Herkesin başını sallayarak onayladığı, vücut diliyle ise (bir biriyle
koordineli bir dalgalanma şeklinde) aksinin göründüğü (!) bu tablo içinde, olduğum
yerde yine, yeniden kendi içime düşmekten, kendi kendimden utanmaktan kurtulamamıştım.
Nereden geldiği anlaşılamayan bu uğultu yeniden odayı doldurmuş, sanki herkes ayaklanıyor
gibi bir hava oluşmuştu. Aslında tüm bunlar ilk kez olmuyordu. Ama bu sefer…
Orada
bulunan her bir kişi için kalbimden özür cümlelileri kurmuş, “Onlar bilmiyorlar”
sözünü mırıldanmaya koyulmuştum. Nasıl bir sebep bu gafletin yüzünü ak ederdi?

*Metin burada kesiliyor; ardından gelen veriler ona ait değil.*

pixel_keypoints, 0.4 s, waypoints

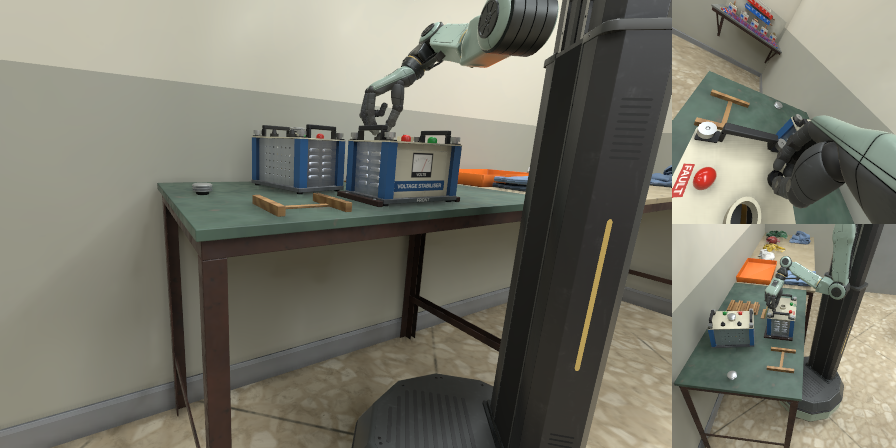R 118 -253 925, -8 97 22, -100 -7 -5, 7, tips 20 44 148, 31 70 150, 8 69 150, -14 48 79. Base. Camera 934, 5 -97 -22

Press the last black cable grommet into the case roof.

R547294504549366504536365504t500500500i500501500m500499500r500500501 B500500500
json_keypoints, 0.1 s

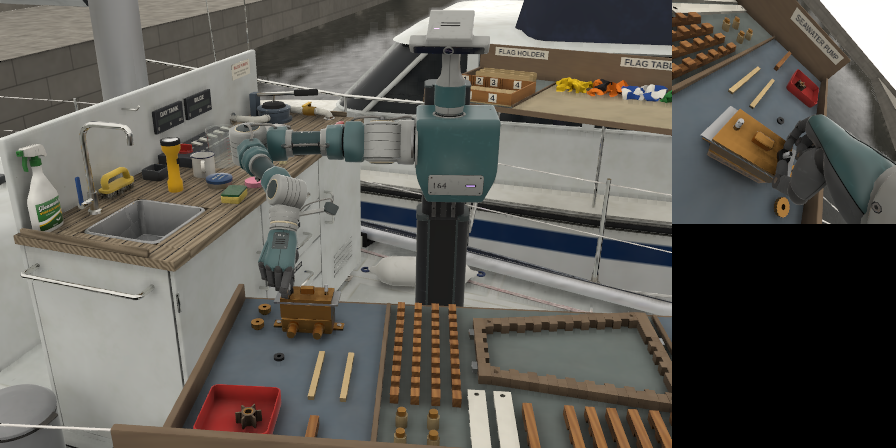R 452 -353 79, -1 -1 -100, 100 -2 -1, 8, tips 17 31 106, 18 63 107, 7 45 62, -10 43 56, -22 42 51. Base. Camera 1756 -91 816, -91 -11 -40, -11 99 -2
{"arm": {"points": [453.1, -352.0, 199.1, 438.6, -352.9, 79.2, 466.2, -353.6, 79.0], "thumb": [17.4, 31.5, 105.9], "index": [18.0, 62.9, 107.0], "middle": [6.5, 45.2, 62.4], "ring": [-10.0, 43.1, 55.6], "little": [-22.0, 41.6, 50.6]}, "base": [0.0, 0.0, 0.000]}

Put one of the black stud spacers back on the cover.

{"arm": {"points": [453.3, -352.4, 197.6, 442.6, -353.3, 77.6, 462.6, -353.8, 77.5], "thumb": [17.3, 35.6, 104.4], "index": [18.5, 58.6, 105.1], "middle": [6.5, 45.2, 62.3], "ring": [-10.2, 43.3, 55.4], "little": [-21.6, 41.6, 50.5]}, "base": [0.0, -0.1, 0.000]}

Bu ne büyük bir akıl tutulmasıydı?
Vakur
duruşunu bozmadan hazır ettiği kâğıtlardan okumaya devam etti genç bayan. Belli
ki anlamaya, akletmeye, okuduklarımızın en azından bir cümlesini kavramak ve
derdi ile dertlenebilmemiz için, kıymet biçilemeyecek bir niyet kuşanmıştı. Kur’ân-ı
Kerim’in indirilmeye başlandığı bu mübarek ayda okuduğumuz Kur’ân’lar sadece kulaklarımıza
değil, ruhlarımıza değsin istiyordu. Yalnız ruhumuza da değil, bizâtihî
hayatımıza fiil ve salih amel olarak, hâl olarak yansısın diliyordu. İlerleyen
günlerde konularını hazır ettiği kâğıtlar teker teker azalacak, farklı konular
üzerinde düşünce yolculuklarına çıkmaya ve çıkarmaya davet ve gayret edecekti.

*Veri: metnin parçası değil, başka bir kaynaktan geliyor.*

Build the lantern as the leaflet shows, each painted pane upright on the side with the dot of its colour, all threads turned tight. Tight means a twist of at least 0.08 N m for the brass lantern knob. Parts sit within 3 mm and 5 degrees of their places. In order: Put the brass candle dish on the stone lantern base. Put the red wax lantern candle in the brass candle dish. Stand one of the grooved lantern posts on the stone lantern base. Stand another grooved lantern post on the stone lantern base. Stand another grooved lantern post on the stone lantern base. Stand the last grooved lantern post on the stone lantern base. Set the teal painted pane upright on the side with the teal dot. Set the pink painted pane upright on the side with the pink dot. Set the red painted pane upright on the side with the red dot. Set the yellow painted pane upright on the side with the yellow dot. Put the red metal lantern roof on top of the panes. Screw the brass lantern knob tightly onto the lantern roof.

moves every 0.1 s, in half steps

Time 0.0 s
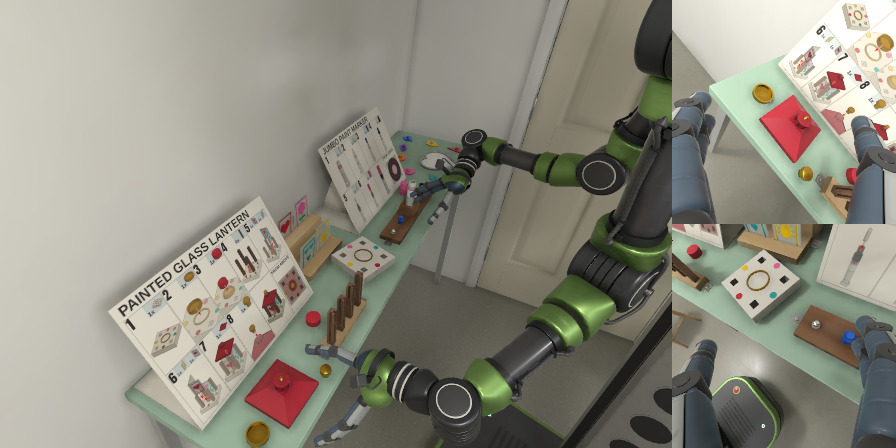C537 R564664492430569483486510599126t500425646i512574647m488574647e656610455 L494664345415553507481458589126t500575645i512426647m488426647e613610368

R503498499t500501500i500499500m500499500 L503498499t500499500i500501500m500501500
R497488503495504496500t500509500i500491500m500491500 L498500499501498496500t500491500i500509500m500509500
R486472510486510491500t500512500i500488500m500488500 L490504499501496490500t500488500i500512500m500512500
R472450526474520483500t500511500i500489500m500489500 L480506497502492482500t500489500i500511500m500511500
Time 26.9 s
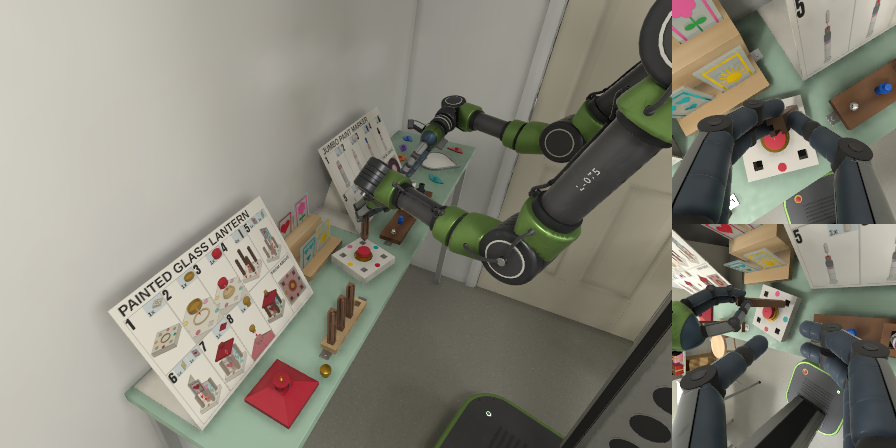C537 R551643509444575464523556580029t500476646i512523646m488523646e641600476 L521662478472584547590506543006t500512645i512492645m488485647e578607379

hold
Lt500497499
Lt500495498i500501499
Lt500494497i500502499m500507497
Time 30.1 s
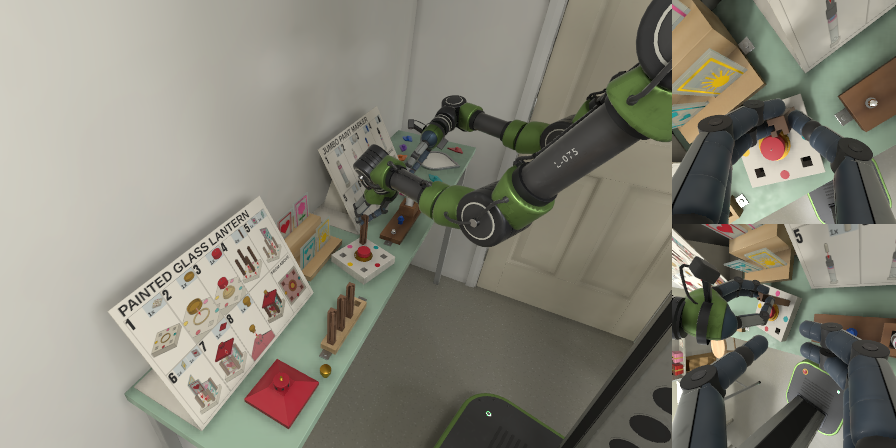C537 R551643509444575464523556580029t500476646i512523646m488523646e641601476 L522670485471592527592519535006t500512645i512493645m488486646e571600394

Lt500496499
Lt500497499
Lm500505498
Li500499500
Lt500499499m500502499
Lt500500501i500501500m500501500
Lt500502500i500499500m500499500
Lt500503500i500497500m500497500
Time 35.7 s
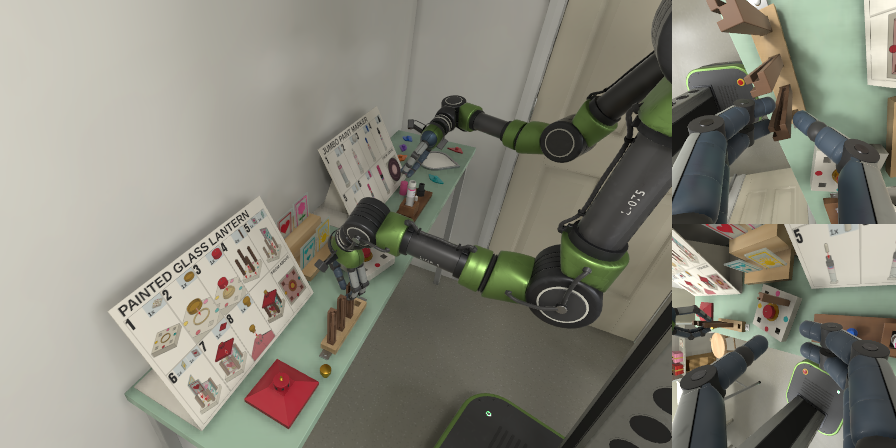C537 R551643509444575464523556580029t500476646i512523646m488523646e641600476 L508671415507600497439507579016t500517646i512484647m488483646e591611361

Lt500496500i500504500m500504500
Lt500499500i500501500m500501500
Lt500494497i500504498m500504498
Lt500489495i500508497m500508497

Bizler de kendi nasibimize düşene önce talip, sonra da razı olacağız!
***
“Gayret
bizden, tevfik Allah’tan” denir. Niyetlerimizi hangi istikamet üzere inşâ ettiğimiz
konusu biraz karışık görünüyor. Hayatlarımızda geleneksel olanın, kültürümüzde kemikleşen
ritüellerin, alışılanın dışına çıkmak neredeyse imkânsız hâlde. Bir an önce
okuyup bitirmek, daha öncekilere uymak, herkes gibi yapmak, gereken ritüeli tamamlayıp
paketlemek hem kolay, hem de risksiz. Peki, o zaman “Düşünmez misiniz?”, “Akletmez
misiniz?” sorularına muhatap olan kim?
Modern
dünya insanı geçmişe bakmaktan men ederken, sürekli yarına, sonrasına odaklıyor.
Henüz gelmeyen gelecek süslenip cazip gösteriliyor. Bunun için özellikle çaba harcanıyor.

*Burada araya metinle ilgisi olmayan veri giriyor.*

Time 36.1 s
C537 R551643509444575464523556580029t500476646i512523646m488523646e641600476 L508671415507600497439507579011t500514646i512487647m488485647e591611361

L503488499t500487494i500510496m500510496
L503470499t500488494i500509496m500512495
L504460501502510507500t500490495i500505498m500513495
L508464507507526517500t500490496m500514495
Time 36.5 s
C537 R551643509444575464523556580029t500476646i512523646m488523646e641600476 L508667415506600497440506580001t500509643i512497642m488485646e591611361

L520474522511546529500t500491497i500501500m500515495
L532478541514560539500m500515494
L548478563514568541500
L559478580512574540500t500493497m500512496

Zihinler zamana hükmetmemek, devam eden yarışta kulvara çıkmamak için yedek kulübesinde
konumlandırılmış gibi görünüyor. Birileri “Düşünmene gerek yok” diyor, “Ben
senin yerine arar, bulur, düşünür, sana sunarım. Yapman gereken itaat etmek,
kurallara uymak. İhtiyaç olduğunda bir demet romantik nostalji ile yetinirsin.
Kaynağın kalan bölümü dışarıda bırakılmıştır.